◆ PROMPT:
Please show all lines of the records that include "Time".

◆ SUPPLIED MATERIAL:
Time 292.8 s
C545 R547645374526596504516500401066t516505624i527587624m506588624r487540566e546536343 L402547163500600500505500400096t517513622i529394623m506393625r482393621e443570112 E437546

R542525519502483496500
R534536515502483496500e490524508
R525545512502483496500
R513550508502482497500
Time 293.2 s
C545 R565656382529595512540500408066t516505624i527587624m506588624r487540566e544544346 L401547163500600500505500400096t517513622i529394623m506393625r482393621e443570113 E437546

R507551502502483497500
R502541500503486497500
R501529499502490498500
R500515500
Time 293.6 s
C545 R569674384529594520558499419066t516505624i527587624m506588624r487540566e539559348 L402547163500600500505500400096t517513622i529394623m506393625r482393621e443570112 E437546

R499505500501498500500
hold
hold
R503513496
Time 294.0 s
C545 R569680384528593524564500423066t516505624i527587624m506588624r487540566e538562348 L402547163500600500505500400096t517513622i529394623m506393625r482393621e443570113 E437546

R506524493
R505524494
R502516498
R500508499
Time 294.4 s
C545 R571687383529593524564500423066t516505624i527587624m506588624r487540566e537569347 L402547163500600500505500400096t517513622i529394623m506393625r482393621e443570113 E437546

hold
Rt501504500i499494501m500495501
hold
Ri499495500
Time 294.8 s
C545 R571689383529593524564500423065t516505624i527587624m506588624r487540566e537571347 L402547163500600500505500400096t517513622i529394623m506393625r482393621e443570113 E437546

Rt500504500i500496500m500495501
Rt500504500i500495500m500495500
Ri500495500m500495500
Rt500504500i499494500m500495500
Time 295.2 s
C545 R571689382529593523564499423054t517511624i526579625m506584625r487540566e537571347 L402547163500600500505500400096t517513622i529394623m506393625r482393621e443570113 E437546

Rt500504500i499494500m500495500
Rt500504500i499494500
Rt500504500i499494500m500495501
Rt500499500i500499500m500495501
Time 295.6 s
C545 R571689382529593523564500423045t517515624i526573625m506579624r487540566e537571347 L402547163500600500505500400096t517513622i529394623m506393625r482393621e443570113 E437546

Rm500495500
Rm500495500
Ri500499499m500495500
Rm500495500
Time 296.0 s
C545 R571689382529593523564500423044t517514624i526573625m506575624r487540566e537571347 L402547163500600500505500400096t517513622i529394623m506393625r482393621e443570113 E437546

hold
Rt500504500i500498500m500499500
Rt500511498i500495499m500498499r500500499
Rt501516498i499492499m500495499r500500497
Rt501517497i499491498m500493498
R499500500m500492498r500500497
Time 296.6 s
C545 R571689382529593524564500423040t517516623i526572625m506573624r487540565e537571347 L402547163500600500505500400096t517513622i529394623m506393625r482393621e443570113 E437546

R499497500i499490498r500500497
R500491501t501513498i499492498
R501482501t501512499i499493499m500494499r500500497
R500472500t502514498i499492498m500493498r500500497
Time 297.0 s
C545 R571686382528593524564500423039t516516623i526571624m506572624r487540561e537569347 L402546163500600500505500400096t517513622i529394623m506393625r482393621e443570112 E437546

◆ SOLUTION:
Time 292.8 s
Time 293.2 s
Time 293.6 s
Time 294.0 s
Time 294.4 s
Time 294.8 s
Time 295.2 s
Time 295.6 s
Time 296.0 s
Time 296.6 s
Time 297.0 s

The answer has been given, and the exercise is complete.